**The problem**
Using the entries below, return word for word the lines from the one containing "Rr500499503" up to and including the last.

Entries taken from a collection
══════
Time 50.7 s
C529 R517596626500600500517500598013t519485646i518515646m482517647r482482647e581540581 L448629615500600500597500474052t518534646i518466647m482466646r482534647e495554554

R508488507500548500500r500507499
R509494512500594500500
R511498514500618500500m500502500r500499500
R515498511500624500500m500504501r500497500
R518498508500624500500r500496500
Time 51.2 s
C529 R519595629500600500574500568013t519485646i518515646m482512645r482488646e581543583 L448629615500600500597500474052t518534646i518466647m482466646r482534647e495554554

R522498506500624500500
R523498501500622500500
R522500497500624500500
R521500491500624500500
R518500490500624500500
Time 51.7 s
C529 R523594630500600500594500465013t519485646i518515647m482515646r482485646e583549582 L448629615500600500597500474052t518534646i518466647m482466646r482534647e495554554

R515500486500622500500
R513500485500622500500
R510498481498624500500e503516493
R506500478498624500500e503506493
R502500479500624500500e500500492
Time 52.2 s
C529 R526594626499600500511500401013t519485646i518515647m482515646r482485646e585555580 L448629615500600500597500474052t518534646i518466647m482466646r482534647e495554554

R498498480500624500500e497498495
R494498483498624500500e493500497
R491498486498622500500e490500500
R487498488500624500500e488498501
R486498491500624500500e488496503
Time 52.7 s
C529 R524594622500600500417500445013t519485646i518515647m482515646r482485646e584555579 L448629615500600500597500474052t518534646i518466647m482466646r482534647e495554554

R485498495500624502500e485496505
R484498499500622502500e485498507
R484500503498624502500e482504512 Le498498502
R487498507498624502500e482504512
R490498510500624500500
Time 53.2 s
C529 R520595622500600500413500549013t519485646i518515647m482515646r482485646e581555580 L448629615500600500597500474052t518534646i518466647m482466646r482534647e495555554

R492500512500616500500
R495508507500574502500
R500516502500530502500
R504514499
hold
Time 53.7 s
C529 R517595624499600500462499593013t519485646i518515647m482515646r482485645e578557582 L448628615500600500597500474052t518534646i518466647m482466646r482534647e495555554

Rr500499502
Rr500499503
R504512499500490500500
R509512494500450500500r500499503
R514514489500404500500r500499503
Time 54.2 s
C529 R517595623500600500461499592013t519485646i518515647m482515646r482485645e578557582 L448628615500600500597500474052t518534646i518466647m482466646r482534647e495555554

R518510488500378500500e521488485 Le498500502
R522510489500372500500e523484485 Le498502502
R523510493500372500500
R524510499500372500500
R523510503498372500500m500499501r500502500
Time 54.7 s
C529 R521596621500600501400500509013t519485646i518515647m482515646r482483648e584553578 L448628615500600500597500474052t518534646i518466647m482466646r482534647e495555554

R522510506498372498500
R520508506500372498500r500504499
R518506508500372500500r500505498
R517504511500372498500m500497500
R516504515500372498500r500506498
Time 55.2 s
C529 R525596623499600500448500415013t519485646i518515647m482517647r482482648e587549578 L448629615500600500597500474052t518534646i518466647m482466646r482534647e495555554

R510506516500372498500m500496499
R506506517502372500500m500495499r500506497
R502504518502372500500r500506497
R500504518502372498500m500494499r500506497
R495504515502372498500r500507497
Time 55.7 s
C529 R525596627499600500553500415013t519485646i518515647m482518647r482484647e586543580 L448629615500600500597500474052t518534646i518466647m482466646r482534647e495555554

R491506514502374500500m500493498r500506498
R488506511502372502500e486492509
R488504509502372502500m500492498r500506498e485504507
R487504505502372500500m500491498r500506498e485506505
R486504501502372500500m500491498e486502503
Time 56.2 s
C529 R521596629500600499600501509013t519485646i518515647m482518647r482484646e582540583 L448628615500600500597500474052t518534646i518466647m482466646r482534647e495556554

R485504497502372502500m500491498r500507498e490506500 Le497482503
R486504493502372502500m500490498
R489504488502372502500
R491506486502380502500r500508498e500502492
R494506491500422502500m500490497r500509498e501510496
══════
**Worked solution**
Rr500499503
R504512499500490500500
R509512494500450500500r500499503
R514514489500404500500r500499503
Time 54.2 s
C529 R517595623500600500461499592013t519485646i518515647m482515646r482485645e578557582 L448628615500600500597500474052t518534646i518466647m482466646r482534647e495555554

R518510488500378500500e521488485 Le498500502
R522510489500372500500e523484485 Le498502502
R523510493500372500500
R524510499500372500500
R523510503498372500500m500499501r500502500
Time 54.7 s
C529 R521596621500600501400500509013t519485646i518515647m482515646r482483648e584553578 L448628615500600500597500474052t518534646i518466647m482466646r482534647e495555554

R522510506498372498500
R520508506500372498500r500504499
R518506508500372500500r500505498
R517504511500372498500m500497500
R516504515500372498500r500506498
Time 55.2 s
C529 R525596623499600500448500415013t519485646i518515647m482517647r482482648e587549578 L448629615500600500597500474052t518534646i518466647m482466646r482534647e495555554

R510506516500372498500m500496499
R506506517502372500500m500495499r500506497
R502504518502372500500r500506497
R500504518502372498500m500494499r500506497
R495504515502372498500r500507497
Time 55.7 s
C529 R525596627499600500553500415013t519485646i518515647m482518647r482484647e586543580 L448629615500600500597500474052t518534646i518466647m482466646r482534647e495555554

R491506514502374500500m500493498r500506498
R488506511502372502500e486492509
R488504509502372502500m500492498r500506498e485504507
R487504505502372500500m500491498r500506498e485506505
R486504501502372500500m500491498e486502503
Time 56.2 s
C529 R521596629500600499600501509013t519485646i518515647m482518647r482484646e582540583 L448628615500600500597500474052t518534646i518466647m482466646r482534647e495556554

R485504497502372502500m500491498r500507498e490506500 Le497482503
R486504493502372502500m500490498
R489504488502372502500
R491506486502380502500r500508498e500502492
R494506491500422502500m500490497r500509498e501510496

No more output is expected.